= Nodal (software) =

Nodal is a generative software application for composing music. The software was produced at the Centre for Electronic Media Art (CEMA), Monash University, Australia. It uses a novel method for the notation and playing of MIDI based music. This method is based around the concept of a user-defined graph. The graph consists of nodes (musical events) and edges (connections between events). The composer interactively defines the graph, which is then traversed by any number of virtual players that play the musical events as they encounter them on the graph. The time taken by a player to travel from one node to another is based on the length of the edges that connect the nodes.

== Supported Platforms and versions ==

Early versions of Nodal were designed to run only on Mac OS X. As of version 1.1 beta (released in 2005), Nodal ran on Mac OS X 10.4, and Microsoft Windows (Vista or XP) operating systems. As of version 1.5, released in November 2009, the software became shareware in order to support its continued development. The current version is 2.0, which runs on MacOS 10.15 and higher or Windows 7 and above. This version has the ability to specify combinations of chords, sequences and randomised patterns within a single node and incorporates the use of scale modes. Nodal can be downloaded from the Nodal web site. It is also available from Apple's Mac App Store.

== Working with Nodal ==

Nodal generates MIDI data as virtual players traverse a user-defined network in real-time. It can be used as a standalone composition tool, in conjunction with Digital audio workstation (DAW) software, or played interactively in a real-time performance.

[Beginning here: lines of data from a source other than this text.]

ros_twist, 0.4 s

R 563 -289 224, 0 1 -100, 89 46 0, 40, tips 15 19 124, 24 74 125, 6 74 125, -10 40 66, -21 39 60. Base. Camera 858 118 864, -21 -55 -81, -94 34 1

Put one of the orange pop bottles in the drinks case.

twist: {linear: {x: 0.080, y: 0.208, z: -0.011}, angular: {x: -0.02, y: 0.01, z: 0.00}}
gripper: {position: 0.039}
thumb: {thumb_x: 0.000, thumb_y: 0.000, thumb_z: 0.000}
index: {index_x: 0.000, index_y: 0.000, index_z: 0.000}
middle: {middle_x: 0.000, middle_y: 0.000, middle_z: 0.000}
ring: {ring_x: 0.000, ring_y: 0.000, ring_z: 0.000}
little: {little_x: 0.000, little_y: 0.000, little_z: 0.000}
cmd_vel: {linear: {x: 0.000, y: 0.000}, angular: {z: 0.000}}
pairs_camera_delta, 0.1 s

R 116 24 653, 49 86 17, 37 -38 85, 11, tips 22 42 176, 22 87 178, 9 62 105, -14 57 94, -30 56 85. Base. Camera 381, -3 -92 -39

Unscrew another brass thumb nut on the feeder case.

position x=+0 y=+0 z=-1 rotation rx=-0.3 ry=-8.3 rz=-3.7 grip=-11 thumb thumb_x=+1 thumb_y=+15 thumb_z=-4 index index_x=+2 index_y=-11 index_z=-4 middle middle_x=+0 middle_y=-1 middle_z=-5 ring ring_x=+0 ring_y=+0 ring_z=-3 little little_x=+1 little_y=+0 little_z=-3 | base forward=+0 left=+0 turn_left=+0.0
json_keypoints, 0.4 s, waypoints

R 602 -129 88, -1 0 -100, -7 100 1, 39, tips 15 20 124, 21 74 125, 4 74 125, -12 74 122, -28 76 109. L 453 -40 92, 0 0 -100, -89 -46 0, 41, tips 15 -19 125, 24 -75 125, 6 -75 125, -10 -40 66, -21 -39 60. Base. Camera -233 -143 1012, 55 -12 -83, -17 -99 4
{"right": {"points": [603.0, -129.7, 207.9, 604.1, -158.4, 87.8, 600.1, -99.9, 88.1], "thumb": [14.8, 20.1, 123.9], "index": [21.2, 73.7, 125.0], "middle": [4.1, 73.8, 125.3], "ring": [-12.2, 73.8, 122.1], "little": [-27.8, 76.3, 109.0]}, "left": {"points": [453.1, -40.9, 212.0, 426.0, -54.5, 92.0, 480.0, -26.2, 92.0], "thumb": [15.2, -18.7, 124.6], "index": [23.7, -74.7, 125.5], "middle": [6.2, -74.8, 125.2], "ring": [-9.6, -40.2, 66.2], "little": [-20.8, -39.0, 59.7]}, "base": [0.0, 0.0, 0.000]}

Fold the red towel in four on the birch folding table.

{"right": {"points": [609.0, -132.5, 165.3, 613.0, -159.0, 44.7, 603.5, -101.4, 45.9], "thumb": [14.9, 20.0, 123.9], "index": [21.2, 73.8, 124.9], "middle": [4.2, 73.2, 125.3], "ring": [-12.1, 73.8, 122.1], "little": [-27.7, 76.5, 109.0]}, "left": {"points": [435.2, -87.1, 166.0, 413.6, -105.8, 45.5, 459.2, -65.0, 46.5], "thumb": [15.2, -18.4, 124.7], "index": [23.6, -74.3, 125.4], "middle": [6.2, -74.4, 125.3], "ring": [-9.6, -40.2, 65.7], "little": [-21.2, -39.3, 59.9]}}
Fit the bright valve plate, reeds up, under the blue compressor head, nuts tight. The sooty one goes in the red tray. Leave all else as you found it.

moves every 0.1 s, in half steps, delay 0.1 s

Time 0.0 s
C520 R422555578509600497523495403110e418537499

Nodal contains a built-in MIDI synthesiser and is also compatible with any hardware or software MIDI synthesiser, including all major Digital audio workstation software. Microsoft Windows versions can use the built-in Windows MIDI synthesiser. Nodal is also compatible with Apple's GarageBand software.

== Prizes and awards ==

In 2012, Nodal was awarded the Eureka Prize for Innovation in Computer Science.